Unison criticised management for employing Spanish vets to cover for striking abattoir workers, arguing that they were inexperienced. However, Johnstone McNeill, chief executive of the service, said that overseas vets often undertook the work and were suitably qualified.

Inspectors registered concerns that they would face a "barrage of abuse and intimidation" when they returned to work. As up to 1,000 officials staged their day-long protest, it became clear that the dispute also centred on what the inspectors say is a "climate of fear" at Britain's abattoirs.

Inspectors told The Independent that production lines were run at "breakneck speeds" in the drive to maximise profits and because of the keenness of slaughterhouse men to earn bonuses. The inspectors' job was to stop the line if they considered a carcass to be unsafe and officials often had to face the ire of those whose income was being affected, according to Unison.

One inspector in the North-west, who had decided to leave the service after years of alleged harassment, was thrown into a vat of faeces, offal and spinal cords - stripped out because of the crisis over bovine spongiform encephalopathy - as a "prank", according to his colleagues.

Inspectors have been locked in freezers, threatened with knives and guns, beaten up and had their cars stolen. Offices and property have been vandalised.

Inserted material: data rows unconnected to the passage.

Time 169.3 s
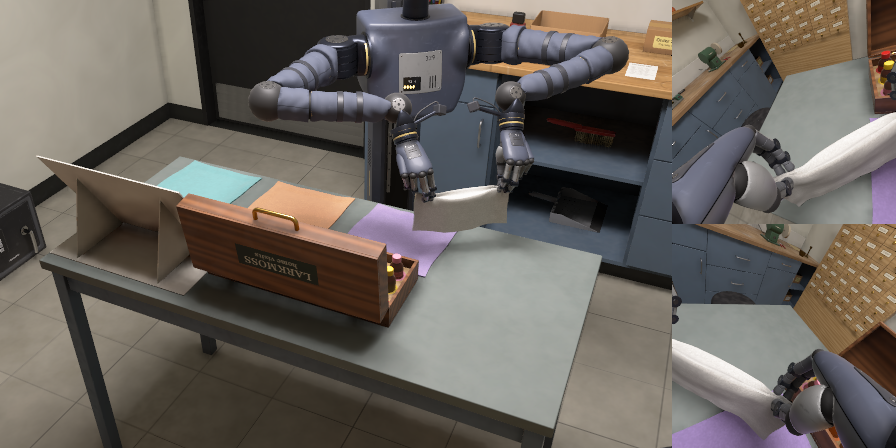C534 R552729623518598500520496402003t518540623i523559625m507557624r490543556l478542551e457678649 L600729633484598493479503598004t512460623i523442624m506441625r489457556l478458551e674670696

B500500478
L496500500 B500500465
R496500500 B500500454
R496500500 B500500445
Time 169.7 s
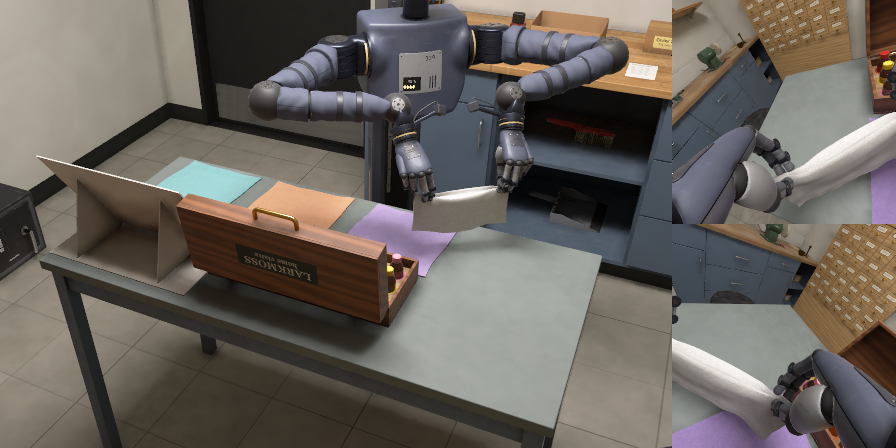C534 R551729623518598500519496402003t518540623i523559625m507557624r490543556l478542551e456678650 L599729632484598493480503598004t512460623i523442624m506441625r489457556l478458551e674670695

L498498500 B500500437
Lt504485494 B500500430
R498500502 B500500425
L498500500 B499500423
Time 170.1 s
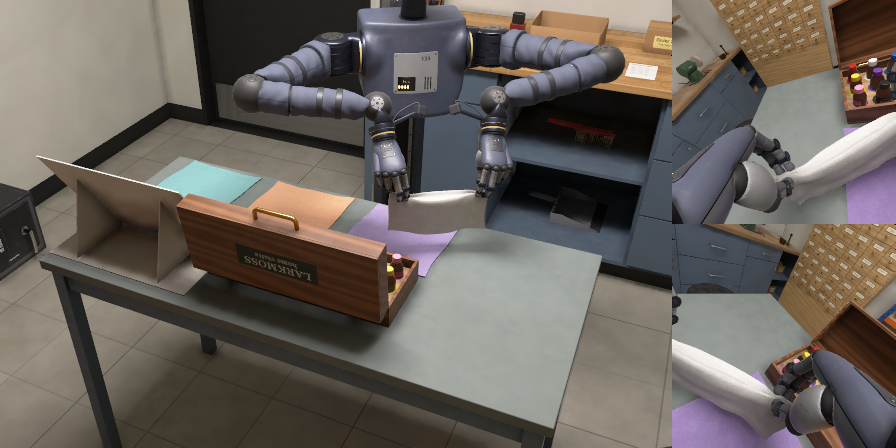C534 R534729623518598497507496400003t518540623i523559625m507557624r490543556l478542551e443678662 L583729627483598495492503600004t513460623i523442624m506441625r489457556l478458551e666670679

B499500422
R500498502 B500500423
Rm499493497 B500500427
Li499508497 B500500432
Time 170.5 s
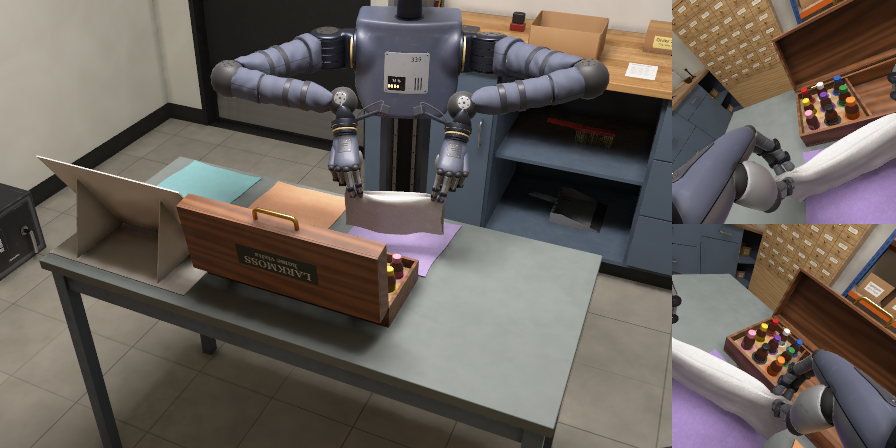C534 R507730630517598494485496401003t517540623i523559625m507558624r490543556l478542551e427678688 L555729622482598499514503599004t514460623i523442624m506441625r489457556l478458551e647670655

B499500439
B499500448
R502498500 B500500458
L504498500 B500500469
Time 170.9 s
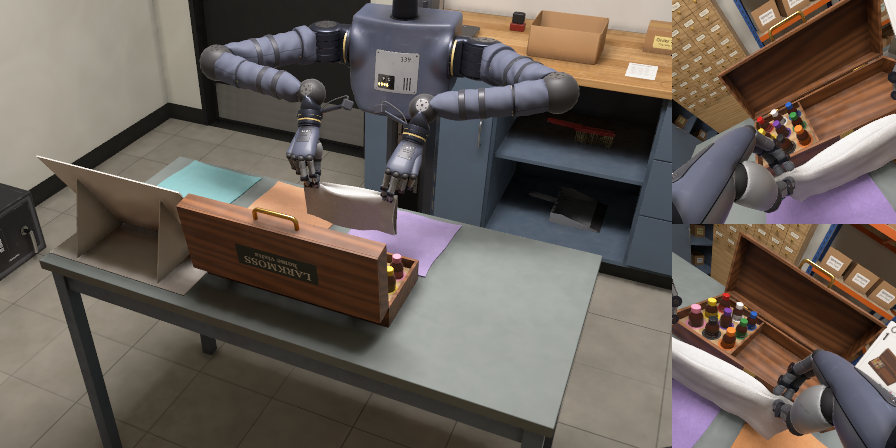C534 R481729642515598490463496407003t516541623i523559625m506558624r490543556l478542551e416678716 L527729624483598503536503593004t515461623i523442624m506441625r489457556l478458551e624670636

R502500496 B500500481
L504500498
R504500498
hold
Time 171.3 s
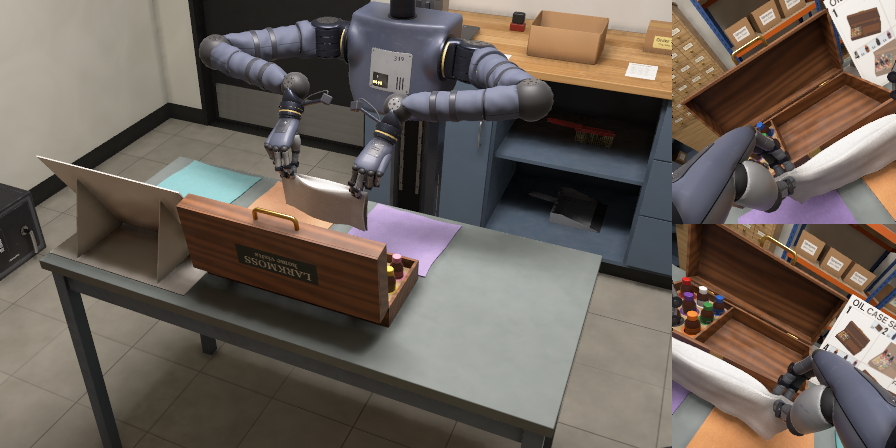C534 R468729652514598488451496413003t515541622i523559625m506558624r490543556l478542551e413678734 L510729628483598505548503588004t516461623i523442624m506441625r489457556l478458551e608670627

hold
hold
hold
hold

Unison said from a survey it carried out, three-quarters of staff had been verbally abused.

"When a big slaughterhouseman is shouting at you with his face within two inches of yours and he's brandishing a large knife, that's intimidation," one inspector told The Independent.

Mr McNeill said the service worked closely with meat companies, but production lines were stopped regularly to ensure the safety of the products. The service took a "very robust line" over intimidation and violence.

t A Manchester slaughterman was fined pounds 500 for assaulting a female Meat Hygiene Service vet and ordered to pay pounds 50 compensation. Magistrates were told that Mohamed Akram Sheikh, 43, prodded the vet in the shoulder and used abusive and threatening language.